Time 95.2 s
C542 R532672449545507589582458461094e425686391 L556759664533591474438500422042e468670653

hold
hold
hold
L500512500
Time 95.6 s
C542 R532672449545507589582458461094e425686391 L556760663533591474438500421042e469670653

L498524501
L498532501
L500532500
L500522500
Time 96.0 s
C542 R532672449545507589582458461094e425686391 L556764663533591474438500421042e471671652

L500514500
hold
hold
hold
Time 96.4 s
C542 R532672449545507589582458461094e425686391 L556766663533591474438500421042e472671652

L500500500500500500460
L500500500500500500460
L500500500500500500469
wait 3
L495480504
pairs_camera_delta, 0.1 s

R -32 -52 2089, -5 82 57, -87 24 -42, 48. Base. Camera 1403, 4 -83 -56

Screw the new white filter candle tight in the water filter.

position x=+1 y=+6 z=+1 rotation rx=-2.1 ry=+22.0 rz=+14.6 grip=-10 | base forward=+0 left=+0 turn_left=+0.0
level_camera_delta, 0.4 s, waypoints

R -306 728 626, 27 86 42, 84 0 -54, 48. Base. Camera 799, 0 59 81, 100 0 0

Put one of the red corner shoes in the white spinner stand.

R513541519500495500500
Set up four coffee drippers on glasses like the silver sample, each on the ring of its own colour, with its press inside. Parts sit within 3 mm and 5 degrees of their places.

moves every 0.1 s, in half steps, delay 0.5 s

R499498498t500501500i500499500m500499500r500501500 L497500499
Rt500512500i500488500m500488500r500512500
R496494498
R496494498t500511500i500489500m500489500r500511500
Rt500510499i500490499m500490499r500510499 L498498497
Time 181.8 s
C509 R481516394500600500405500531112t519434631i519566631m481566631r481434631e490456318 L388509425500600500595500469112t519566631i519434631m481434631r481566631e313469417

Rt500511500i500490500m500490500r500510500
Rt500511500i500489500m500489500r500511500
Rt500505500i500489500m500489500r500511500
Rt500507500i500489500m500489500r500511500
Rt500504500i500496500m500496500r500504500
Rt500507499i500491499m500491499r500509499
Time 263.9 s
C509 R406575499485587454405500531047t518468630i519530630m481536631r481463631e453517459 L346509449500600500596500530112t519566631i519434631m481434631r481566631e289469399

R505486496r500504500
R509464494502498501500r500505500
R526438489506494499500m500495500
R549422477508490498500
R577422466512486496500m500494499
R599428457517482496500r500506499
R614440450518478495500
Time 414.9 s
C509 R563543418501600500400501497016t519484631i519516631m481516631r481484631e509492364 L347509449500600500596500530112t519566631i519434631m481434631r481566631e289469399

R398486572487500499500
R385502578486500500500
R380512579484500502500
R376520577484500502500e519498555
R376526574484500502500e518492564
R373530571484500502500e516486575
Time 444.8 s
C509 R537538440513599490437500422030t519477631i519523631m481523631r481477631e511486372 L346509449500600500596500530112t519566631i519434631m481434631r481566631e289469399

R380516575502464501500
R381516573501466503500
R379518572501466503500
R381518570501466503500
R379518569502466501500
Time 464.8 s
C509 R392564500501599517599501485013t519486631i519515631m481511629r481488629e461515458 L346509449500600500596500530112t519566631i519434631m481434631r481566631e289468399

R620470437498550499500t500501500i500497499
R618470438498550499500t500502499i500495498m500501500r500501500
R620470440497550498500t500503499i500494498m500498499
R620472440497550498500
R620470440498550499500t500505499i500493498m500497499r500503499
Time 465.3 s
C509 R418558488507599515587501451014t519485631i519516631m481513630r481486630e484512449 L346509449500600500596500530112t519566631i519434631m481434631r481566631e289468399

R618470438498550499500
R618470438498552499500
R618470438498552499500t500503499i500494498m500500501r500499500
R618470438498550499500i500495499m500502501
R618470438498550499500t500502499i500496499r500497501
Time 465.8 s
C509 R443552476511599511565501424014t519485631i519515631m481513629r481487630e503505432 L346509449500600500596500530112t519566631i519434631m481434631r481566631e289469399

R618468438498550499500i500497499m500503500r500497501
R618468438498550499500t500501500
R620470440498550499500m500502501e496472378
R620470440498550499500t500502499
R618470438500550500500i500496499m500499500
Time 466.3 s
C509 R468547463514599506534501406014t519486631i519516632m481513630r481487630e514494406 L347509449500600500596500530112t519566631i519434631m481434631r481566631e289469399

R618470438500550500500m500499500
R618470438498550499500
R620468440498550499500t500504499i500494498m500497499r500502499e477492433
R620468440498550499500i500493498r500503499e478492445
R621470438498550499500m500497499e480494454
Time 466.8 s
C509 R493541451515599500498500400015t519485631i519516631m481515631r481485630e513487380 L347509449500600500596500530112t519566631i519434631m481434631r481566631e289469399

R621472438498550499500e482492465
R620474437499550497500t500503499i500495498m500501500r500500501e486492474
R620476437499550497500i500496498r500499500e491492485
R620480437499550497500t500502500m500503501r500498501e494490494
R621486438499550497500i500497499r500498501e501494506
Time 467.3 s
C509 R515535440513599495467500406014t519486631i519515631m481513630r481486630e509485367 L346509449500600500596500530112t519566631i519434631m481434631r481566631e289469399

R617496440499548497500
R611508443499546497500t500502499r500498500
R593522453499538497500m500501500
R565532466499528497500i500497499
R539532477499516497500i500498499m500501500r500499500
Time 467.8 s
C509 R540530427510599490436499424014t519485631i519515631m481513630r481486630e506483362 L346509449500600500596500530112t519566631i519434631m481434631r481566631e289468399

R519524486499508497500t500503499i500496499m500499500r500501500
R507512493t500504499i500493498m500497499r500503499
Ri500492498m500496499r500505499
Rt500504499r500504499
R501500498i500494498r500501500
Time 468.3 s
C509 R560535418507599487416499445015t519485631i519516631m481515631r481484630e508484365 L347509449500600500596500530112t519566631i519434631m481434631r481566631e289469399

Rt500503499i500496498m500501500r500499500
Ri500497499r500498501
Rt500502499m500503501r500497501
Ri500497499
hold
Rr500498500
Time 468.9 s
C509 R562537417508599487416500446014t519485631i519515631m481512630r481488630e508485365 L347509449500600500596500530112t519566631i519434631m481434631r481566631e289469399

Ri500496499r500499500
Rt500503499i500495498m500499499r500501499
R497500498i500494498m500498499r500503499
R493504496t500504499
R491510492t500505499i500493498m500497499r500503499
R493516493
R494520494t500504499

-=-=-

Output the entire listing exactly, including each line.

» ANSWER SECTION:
Time 95.2 s
C542 R532672449545507589582458461094e425686391 L556759664533591474438500422042e468670653

hold
hold
hold
L500512500
Time 95.6 s
C542 R532672449545507589582458461094e425686391 L556760663533591474438500421042e469670653

L498524501
L498532501
L500532500
L500522500
Time 96.0 s
C542 R532672449545507589582458461094e425686391 L556764663533591474438500421042e471671652

L500514500
hold
hold
hold
Time 96.4 s
C542 R532672449545507589582458461094e425686391 L556766663533591474438500421042e472671652

L500500500500500500460
L500500500500500500460
L500500500500500500469
wait 3
L495480504
pairs_camera_delta, 0.1 s

R -32 -52 2089, -5 82 57, -87 24 -42, 48. Base. Camera 1403, 4 -83 -56

Screw the new white filter candle tight in the water filter.

position x=+1 y=+6 z=+1 rotation rx=-2.1 ry=+22.0 rz=+14.6 grip=-10 | base forward=+0 left=+0 turn_left=+0.0
level_camera_delta, 0.4 s, waypoints

R -306 728 626, 27 86 42, 84 0 -54, 48. Base. Camera 799, 0 59 81, 100 0 0

Put one of the red corner shoes in the white spinner stand.

R513541519500495500500
Set up four coffee drippers on glasses like the silver sample, each on the ring of its own colour, with its press inside. Parts sit within 3 mm and 5 degrees of their places.

moves every 0.1 s, in half steps, delay 0.5 s

R499498498t500501500i500499500m500499500r500501500 L497500499
Rt500512500i500488500m500488500r500512500
R496494498
R496494498t500511500i500489500m500489500r500511500
Rt500510499i500490499m500490499r500510499 L498498497
Time 181.8 s
C509 R481516394500600500405500531112t519434631i519566631m481566631r481434631e490456318 L388509425500600500595500469112t519566631i519434631m481434631r481566631e313469417

Rt500511500i500490500m500490500r500510500
Rt500511500i500489500m500489500r500511500
Rt500505500i500489500m500489500r500511500
Rt500507500i500489500m500489500r500511500
Rt500504500i500496500m500496500r500504500
Rt500507499i500491499m500491499r500509499
Time 263.9 s
C509 R406575499485587454405500531047t518468630i519530630m481536631r481463631e453517459 L346509449500600500596500530112t519566631i519434631m481434631r481566631e289469399

R505486496r500504500
R509464494502498501500r500505500
R526438489506494499500m500495500
R549422477508490498500
R577422466512486496500m500494499
R599428457517482496500r500506499
R614440450518478495500
Time 414.9 s
C509 R563543418501600500400501497016t519484631i519516631m481516631r481484631e509492364 L347509449500600500596500530112t519566631i519434631m481434631r481566631e289469399

R398486572487500499500
R385502578486500500500
R380512579484500502500
R376520577484500502500e519498555
R376526574484500502500e518492564
R373530571484500502500e516486575
Time 444.8 s
C509 R537538440513599490437500422030t519477631i519523631m481523631r481477631e511486372 L346509449500600500596500530112t519566631i519434631m481434631r481566631e289469399

R380516575502464501500
R381516573501466503500
R379518572501466503500
R381518570501466503500
R379518569502466501500
Time 464.8 s
C509 R392564500501599517599501485013t519486631i519515631m481511629r481488629e461515458 L346509449500600500596500530112t519566631i519434631m481434631r481566631e289468399

R620470437498550499500t500501500i500497499
R618470438498550499500t500502499i500495498m500501500r500501500
R620470440497550498500t500503499i500494498m500498499
R620472440497550498500
R620470440498550499500t500505499i500493498m500497499r500503499
Time 465.3 s
C509 R418558488507599515587501451014t519485631i519516631m481513630r481486630e484512449 L346509449500600500596500530112t519566631i519434631m481434631r481566631e289468399

R618470438498550499500
R618470438498552499500
R618470438498552499500t500503499i500494498m500500501r500499500
R618470438498550499500i500495499m500502501
R618470438498550499500t500502499i500496499r500497501
Time 465.8 s
C509 R443552476511599511565501424014t519485631i519515631m481513629r481487630e503505432 L346509449500600500596500530112t519566631i519434631m481434631r481566631e289469399

R618468438498550499500i500497499m500503500r500497501
R618468438498550499500t500501500
R620470440498550499500m500502501e496472378
R620470440498550499500t500502499
R618470438500550500500i500496499m500499500
Time 466.3 s
C509 R468547463514599506534501406014t519486631i519516632m481513630r481487630e514494406 L347509449500600500596500530112t519566631i519434631m481434631r481566631e289469399

R618470438500550500500m500499500
R618470438498550499500
R620468440498550499500t500504499i500494498m500497499r500502499e477492433
R620468440498550499500i500493498r500503499e478492445
R621470438498550499500m500497499e480494454
Time 466.8 s
C509 R493541451515599500498500400015t519485631i519516631m481515631r481485630e513487380 L347509449500600500596500530112t519566631i519434631m481434631r481566631e289469399

R621472438498550499500e482492465
R620474437499550497500t500503499i500495498m500501500r500500501e486492474
R620476437499550497500i500496498r500499500e491492485
R620480437499550497500t500502500m500503501r500498501e494490494
R621486438499550497500i500497499r500498501e501494506
Time 467.3 s
C509 R515535440513599495467500406014t519486631i519515631m481513630r481486630e509485367 L346509449500600500596500530112t519566631i519434631m481434631r481566631e289469399

R617496440499548497500
R611508443499546497500t500502499r500498500
R593522453499538497500m500501500
R565532466499528497500i500497499
R539532477499516497500i500498499m500501500r500499500
Time 467.8 s
C509 R540530427510599490436499424014t519485631i519515631m481513630r481486630e506483362 L346509449500600500596500530112t519566631i519434631m481434631r481566631e289468399

R519524486499508497500t500503499i500496499m500499500r500501500
R507512493t500504499i500493498m500497499r500503499
Ri500492498m500496499r500505499
Rt500504499r500504499
R501500498i500494498r500501500
Time 468.3 s
C509 R560535418507599487416499445015t519485631i519516631m481515631r481484630e508484365 L347509449500600500596500530112t519566631i519434631m481434631r481566631e289469399

Rt500503499i500496498m500501500r500499500
Ri500497499r500498501
Rt500502499m500503501r500497501
Ri500497499
hold
Rr500498500
Time 468.9 s
C509 R562537417508599487416500446014t519485631i519515631m481512630r481488630e508485365 L347509449500600500596500530112t519566631i519434631m481434631r481566631e289469399

Ri500496499r500499500
Rt500503499i500495498m500499499r500501499
R497500498i500494498m500498499r500503499
R493504496t500504499
R491510492t500505499i500493498m500497499r500503499
R493516493
R494520494t500504499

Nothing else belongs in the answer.